➰Twenty-three➰

234 22 11
                                    



Casey

"Hey? İyi misin?" Tanıdık sesle beraber içimde bir şeyler çalkalandı. "Casey, ruh görmüş gibisin neler oluyor?"
Başımı iki yana salladım.

Harry değildi.

"Dina?" Aman Tanrım, artık onu hayallerimde görüyordum. Bu kaçıncı seviye şizofrenlikti bilmiyorum ama, karşımdaki kızın bu durumdan korktuğu belliydi.

"İyi olduğuna emin misin?" diye sordu tekrar. Başımı sallamakla yetindim.Gözlerinde çok iyi bildiğim huşu ifadesi parıldayınca yutkundum.
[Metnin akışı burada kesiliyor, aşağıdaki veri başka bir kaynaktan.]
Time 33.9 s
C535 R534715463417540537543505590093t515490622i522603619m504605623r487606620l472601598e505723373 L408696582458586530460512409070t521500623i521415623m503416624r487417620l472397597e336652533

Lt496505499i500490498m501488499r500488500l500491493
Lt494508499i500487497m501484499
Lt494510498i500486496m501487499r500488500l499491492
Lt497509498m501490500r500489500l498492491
Onu buraya kesinlikle Alec göndermişti. İçeride Miles kanlar içinde yatarken Dina'yı bu eve sokmak aptallık olurdu.

"Dina, başka sefer lütfen."

İzlediği saçma sapan filmlerden bir taklit yapıp ayağını kapının pervazına sıkıştırınca bıkkınlıkla güldüm. "Bu sefer kaçamazsın."

"Dina cidden beni zorlama, hiç müsait de-"

"Üzerinde kan var!" diye bir bağırtı koparınca elimi ağzının üzerine koydum. "Hadi canım." Eliyle elimi engellemeye çalışsa da ağzından çekmedim. "Dina, sessiz dur yoksa boynunu kırmak zorunda kalacağım."

Başını onay verircesine sallayınca elimi ağzından çektim. Kapıyı arkasından örttüm.
"Şuna bak, bir misafirimiz daha var." Acı içinde çıkan sesiyle, Miles konuştu.

"Kendini yorma." diye uyardım onu. Eczaneden aldığım poşetle yanına yaklaştım. Bacağından damlayan kanlar koltuğu âdeta kan gölüne çevirmişti. "Yaraya bastırmaya devam et." dedim pantolonunun olduğu çizgiye makası geçirirken. Kanın demirsi kokusu burnumun direğini sızlattı.Yarayı açtığımda neler olacağını bilmiyordum.

Bakışlarımı Dina'ya çevirdim. Sarılık geçiren küçük bebekler gibiydi, ten rengi inanması güç bir beyaza dönmüştü. "Burada neler oluyor?" Alt dudağı konuşurken titremişti, dişlerinin arasına geçirdi. "Bu Miles," diye başlangıcı yaptım, bu sırada da pantolonunu kestim ",bana olanlardan haberdar, o bir polis."

"Sivil polis." diye düzeltti kendini. Gözlerimi devirdim.

Olayı kabaca anlattım."Uzun süredir irtibat halindeydik. Bugün kapımın önünde bir adamla onu boğuşurken yakaladım ve sonuç bu."

"Boğuşurken değil, adam beni çekip vurduktan sonra geldi."

"O lanet çeneni kapatacak mısın?" Bu haliyle bile kendini ifade edebiliyordu. Dina bize hayaletmişiz gibi bakmasını sürdürürken Miles'ın bacağını açabilmiştim. Bacağının kenarından sıyıran kurşun deride büyük bir hasar açmış, ortasındaki yarık ikiye ayrılmıştı.Sürekli kanamaktan tam anlamıyla gözükmüyormüyordu. Midemden boğazıma safra yükseldi.

"Miles hastaneye gitmeliyiz."

Yattığı yerden doğruldu. "Asla olmaz.Eğer hastaneye gidersem bu operasyondan uzun süreliğine alınabilirim."

Kafasını kaldırıp yarasına baktı. "Siktir, cidden kötüymüş."

"Acımıyor mu?" diye sordu Dina.

"Çok değil." Elimdeki havluyu kaptığı gibi bacağına bastırdı. Daha sonra kanları yarayı daha iyi görebilmek için sildi. "Kapıda bir adam var mıydı?"

Dina önce ona sorup sormadığını anlayamadı,duraksadı."H-hayır yoktu,sanırım."

"Öyleyse bizimkiler halletmiş olmalı."

Sehpada duran bir bardak suyu alıp elimdeki gazlı beze döktüm. "Önce temizlemeliyiz, hiçbir şey gözükmüyor." dedim Miles'ın elini çekerek. Yaraya daha çok yaklaştım ve kan kokusu burnuma daha sert gelmeye başladı. Yaranın etrafını temizlerken bulanan midemle boğuşuyordum ama bunu ona yansıtmak terbiyesizlik olurdu. Kötü bir durumdaydı ve şu an benim yardımıma muhtaçtı.